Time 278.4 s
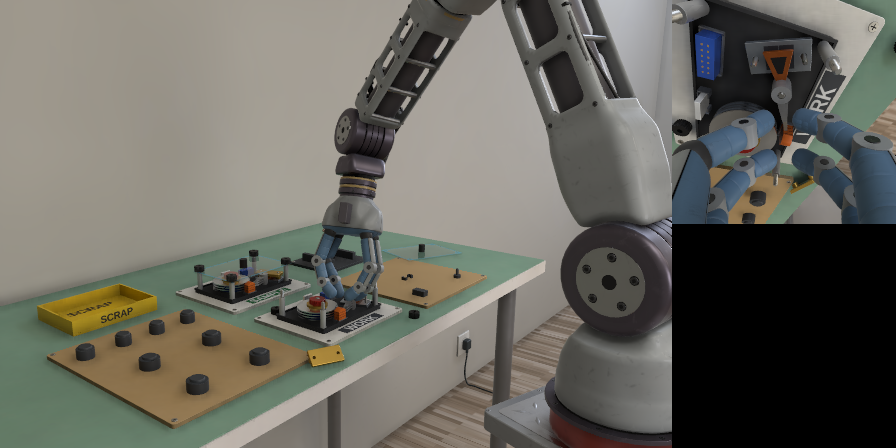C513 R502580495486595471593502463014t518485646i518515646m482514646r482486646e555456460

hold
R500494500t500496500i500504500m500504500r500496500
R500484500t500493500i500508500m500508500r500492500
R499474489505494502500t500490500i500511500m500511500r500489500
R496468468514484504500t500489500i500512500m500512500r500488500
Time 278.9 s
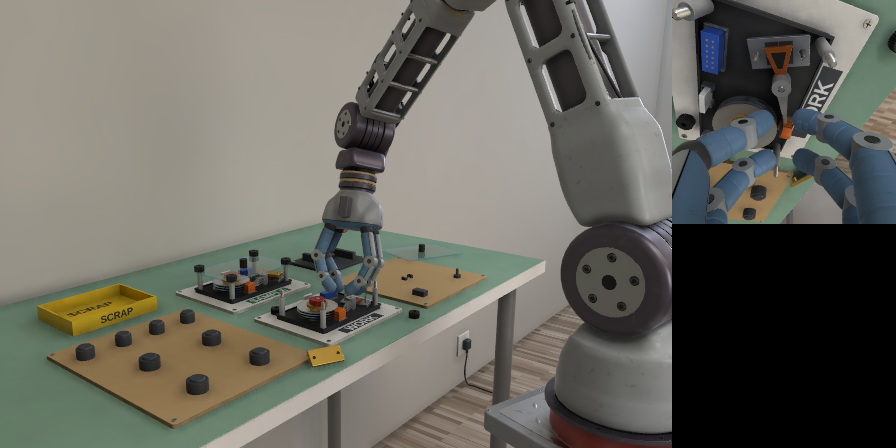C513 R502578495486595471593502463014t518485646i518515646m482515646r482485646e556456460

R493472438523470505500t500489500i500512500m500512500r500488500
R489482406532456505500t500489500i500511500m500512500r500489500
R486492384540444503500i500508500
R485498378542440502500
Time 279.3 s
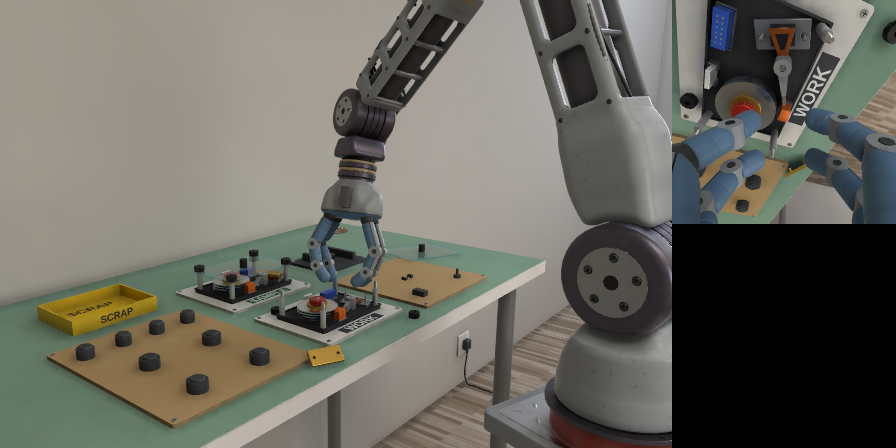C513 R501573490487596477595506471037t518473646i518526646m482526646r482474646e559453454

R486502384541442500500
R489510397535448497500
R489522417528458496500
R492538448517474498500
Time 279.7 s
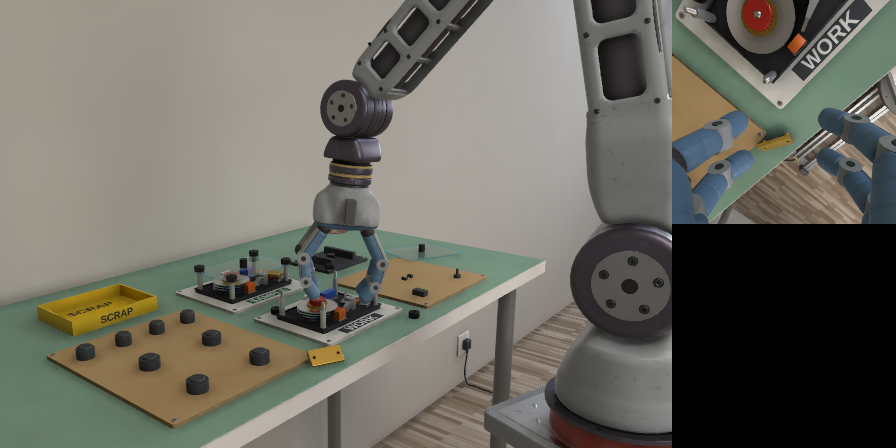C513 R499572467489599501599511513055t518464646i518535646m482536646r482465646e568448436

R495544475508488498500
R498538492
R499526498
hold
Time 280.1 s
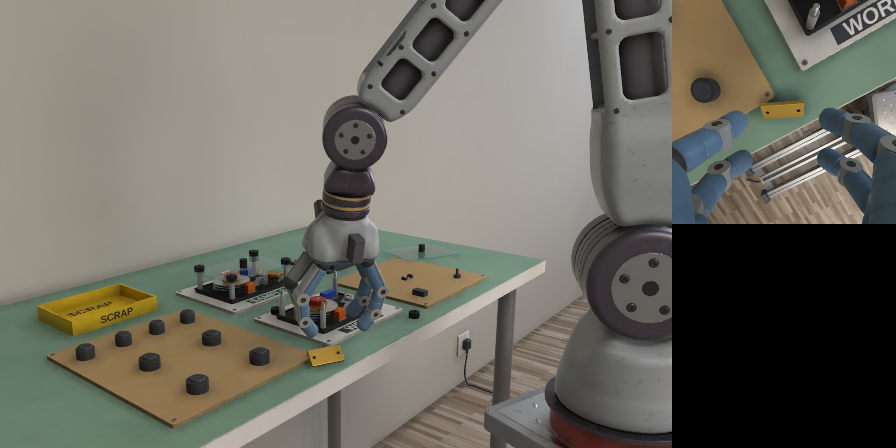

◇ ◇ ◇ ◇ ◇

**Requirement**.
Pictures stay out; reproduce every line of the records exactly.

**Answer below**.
Time 278.4 s
C513 R502580495486595471593502463014t518485646i518515646m482514646r482486646e555456460

hold
R500494500t500496500i500504500m500504500r500496500
R500484500t500493500i500508500m500508500r500492500
R499474489505494502500t500490500i500511500m500511500r500489500
R496468468514484504500t500489500i500512500m500512500r500488500
Time 278.9 s
C513 R502578495486595471593502463014t518485646i518515646m482515646r482485646e556456460

R493472438523470505500t500489500i500512500m500512500r500488500
R489482406532456505500t500489500i500511500m500512500r500489500
R486492384540444503500i500508500
R485498378542440502500
Time 279.3 s
C513 R501573490487596477595506471037t518473646i518526646m482526646r482474646e559453454

R486502384541442500500
R489510397535448497500
R489522417528458496500
R492538448517474498500
Time 279.7 s
C513 R499572467489599501599511513055t518464646i518535646m482536646r482465646e568448436

R495544475508488498500
R498538492
R499526498
hold
Time 280.1 s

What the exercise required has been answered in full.